- 6 ounces semisweet chocolate chips
- 1/2 cup salted butter
- 3/4 cup granulated sugar
- 1/2 cup unsweetened dutch process cocoa powder
- 3 large eggs
- 1 teaspoon vanilla extract
- 1 cup semisweet chocolate chips
- 1/2 cup heavy cream
- Preheat oven to 375 degrees and lightly greased 9 inch cake pan. Line the bottom with parchment paper.
- Place chocolate chips and butter into a microwave safe mixing bowl. Microwave for 30 seconds at a time, stirring in between, until everything is melted and smooth.

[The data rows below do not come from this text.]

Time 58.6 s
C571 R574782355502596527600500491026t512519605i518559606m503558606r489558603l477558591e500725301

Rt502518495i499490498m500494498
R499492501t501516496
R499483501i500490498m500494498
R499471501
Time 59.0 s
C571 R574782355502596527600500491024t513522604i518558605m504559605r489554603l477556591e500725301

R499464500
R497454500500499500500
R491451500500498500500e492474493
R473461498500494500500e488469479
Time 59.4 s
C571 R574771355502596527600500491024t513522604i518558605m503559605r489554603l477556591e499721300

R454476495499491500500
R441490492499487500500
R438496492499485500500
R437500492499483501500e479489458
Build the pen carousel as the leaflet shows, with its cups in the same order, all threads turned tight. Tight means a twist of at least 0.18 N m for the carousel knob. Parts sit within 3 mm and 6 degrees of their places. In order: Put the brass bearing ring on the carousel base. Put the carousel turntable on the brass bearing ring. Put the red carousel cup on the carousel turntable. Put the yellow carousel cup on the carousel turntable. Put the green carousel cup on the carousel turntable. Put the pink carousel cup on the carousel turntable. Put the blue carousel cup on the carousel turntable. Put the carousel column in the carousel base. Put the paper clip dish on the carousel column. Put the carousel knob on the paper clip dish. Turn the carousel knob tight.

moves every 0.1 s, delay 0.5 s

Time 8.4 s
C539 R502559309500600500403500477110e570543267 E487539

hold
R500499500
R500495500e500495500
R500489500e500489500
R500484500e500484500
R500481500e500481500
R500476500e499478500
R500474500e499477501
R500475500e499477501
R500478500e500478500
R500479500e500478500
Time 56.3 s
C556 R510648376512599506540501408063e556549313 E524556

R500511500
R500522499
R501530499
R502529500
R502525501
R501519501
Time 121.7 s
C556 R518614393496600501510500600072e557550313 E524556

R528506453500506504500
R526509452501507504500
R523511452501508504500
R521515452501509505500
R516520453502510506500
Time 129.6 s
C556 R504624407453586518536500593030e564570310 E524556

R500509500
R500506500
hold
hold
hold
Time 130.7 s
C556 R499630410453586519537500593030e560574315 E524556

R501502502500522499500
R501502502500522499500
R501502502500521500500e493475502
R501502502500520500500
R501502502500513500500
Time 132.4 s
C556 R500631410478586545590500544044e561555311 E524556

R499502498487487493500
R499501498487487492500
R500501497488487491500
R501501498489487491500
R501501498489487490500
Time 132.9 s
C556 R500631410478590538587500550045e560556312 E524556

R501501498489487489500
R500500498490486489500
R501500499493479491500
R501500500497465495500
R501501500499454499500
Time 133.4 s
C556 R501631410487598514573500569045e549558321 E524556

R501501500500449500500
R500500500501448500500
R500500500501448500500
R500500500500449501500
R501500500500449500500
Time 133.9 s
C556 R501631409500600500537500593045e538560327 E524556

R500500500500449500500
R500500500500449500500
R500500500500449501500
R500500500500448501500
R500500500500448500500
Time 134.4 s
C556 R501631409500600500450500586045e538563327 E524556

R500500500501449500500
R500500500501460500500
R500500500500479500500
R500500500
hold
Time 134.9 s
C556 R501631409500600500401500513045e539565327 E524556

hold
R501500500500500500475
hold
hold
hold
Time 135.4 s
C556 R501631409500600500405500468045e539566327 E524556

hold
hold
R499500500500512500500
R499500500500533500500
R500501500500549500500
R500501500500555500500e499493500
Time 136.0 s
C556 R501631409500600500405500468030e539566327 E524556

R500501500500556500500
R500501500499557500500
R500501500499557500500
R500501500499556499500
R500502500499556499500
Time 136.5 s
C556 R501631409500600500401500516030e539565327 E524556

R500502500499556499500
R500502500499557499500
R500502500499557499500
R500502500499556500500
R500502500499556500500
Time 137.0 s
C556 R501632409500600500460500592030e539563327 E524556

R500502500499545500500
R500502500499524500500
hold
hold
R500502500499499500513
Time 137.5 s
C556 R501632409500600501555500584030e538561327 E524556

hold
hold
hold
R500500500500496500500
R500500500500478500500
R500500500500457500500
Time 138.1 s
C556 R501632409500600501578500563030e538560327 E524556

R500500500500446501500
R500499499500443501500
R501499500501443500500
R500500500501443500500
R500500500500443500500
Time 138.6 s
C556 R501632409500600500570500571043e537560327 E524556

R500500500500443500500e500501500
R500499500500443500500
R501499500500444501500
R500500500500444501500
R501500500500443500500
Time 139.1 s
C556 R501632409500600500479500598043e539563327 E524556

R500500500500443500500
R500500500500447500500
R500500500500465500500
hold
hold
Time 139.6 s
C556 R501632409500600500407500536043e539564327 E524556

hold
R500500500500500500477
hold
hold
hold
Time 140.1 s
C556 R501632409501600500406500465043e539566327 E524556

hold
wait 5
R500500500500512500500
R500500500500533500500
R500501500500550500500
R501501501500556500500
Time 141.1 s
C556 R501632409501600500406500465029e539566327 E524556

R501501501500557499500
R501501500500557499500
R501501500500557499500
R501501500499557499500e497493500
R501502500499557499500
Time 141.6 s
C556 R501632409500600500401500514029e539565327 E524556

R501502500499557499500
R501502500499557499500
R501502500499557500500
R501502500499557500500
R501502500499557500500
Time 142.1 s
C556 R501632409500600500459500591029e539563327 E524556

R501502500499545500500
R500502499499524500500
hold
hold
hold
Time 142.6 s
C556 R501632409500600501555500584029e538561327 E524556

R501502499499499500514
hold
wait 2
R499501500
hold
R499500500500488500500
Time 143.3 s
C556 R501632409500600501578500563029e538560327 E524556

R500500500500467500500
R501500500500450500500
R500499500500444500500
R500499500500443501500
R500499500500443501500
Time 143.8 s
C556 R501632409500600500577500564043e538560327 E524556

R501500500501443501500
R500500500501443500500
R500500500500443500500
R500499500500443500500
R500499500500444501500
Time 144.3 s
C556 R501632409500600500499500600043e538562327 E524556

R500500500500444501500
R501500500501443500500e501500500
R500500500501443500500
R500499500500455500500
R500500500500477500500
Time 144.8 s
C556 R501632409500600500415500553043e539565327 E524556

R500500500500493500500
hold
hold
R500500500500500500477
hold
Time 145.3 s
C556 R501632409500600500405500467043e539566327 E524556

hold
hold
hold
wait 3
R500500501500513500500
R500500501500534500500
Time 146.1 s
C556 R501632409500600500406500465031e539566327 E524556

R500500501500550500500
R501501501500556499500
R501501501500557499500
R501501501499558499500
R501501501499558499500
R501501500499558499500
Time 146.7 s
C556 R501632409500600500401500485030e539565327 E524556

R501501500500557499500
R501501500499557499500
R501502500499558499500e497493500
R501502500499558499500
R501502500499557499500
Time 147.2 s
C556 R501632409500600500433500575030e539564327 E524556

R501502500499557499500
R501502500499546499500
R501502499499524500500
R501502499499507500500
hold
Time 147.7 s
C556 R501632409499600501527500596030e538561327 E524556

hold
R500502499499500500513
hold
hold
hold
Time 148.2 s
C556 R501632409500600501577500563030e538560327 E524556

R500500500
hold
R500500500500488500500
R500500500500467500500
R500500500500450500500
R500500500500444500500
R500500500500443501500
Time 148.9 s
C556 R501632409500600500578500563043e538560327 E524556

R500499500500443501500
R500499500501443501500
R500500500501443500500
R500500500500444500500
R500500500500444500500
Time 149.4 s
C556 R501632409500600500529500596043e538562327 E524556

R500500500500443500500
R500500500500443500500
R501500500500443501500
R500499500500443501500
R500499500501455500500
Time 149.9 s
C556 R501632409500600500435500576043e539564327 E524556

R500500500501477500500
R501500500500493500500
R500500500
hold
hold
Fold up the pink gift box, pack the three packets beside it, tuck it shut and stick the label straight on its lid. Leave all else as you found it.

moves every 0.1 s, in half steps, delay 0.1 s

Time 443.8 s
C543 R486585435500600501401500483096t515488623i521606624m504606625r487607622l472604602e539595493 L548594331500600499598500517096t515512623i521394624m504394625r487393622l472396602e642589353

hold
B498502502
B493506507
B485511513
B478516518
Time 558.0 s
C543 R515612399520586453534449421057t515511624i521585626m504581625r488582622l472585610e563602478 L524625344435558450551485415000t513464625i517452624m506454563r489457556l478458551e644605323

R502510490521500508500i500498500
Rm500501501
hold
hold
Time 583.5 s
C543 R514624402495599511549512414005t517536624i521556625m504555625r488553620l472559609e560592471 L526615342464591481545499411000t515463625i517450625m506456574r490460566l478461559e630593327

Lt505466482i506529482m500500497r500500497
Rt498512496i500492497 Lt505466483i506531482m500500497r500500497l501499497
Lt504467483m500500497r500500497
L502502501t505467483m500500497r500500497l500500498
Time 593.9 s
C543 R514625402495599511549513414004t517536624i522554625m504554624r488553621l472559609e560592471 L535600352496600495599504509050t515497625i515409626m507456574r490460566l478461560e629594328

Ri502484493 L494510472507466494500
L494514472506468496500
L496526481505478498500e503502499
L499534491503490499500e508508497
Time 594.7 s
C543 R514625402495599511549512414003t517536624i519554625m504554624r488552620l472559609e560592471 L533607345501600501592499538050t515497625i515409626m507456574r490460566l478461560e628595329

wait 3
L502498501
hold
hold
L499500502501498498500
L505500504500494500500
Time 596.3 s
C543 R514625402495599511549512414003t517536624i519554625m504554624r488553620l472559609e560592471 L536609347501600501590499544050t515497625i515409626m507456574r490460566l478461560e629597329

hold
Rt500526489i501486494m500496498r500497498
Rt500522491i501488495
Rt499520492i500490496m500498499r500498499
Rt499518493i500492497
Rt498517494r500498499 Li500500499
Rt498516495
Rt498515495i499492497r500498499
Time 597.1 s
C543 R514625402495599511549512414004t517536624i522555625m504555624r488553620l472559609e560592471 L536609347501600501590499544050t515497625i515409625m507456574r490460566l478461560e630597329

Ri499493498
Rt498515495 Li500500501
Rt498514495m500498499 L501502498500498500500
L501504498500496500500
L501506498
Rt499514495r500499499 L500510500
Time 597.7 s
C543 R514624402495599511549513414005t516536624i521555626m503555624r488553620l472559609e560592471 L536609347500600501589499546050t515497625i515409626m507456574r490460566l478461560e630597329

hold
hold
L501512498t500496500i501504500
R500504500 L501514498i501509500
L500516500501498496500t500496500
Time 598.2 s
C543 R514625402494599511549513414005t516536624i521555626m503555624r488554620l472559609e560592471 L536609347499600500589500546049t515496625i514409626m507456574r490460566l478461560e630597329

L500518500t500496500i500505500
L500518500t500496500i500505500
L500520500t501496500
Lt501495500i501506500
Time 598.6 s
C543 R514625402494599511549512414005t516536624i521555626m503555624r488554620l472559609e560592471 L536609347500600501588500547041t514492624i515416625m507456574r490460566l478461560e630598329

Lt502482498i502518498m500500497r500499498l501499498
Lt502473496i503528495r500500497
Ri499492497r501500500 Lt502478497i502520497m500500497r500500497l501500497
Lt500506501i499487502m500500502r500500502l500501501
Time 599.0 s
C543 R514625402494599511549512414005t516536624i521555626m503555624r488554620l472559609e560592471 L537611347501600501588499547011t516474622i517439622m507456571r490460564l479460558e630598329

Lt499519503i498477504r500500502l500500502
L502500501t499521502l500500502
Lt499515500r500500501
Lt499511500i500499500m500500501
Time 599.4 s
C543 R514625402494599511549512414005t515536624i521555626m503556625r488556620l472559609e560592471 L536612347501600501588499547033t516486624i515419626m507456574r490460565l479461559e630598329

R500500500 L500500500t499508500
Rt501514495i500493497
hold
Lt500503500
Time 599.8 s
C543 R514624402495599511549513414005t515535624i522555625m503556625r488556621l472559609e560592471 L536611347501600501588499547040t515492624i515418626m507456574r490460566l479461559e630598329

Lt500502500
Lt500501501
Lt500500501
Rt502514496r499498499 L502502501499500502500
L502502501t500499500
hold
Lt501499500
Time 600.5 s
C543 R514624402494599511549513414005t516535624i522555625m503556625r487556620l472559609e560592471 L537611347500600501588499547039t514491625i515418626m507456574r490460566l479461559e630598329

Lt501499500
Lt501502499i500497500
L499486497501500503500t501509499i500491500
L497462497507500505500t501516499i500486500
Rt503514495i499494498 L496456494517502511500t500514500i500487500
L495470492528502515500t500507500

- Pour in sugar, cocoa powder, eggs, and vanilla extract. Use a hand mixer to beat together until just combined. Do not over mix. Scrape the sides and bottom of the bowl to ensure everything is mixed in.
- Pour into the prepared cake pan. Bake 25 minutes in the preheated oven.
- Let cool in the pan for 5 minutes. Run a knife around the edges to loosen, and flip the cake onto a serving platter or cake stand. Let cool completely.
- Make the ganache by placing chocolate chips into a mixing bowl. Heat heavy cream in the microwave until simmering, about 45 seconds.
- Pour hot cream over chocolate chips. Let stand 2 minutes, then stir until smooth.
- Spread ganache over the top of the cake. Let cool before slicing and serving.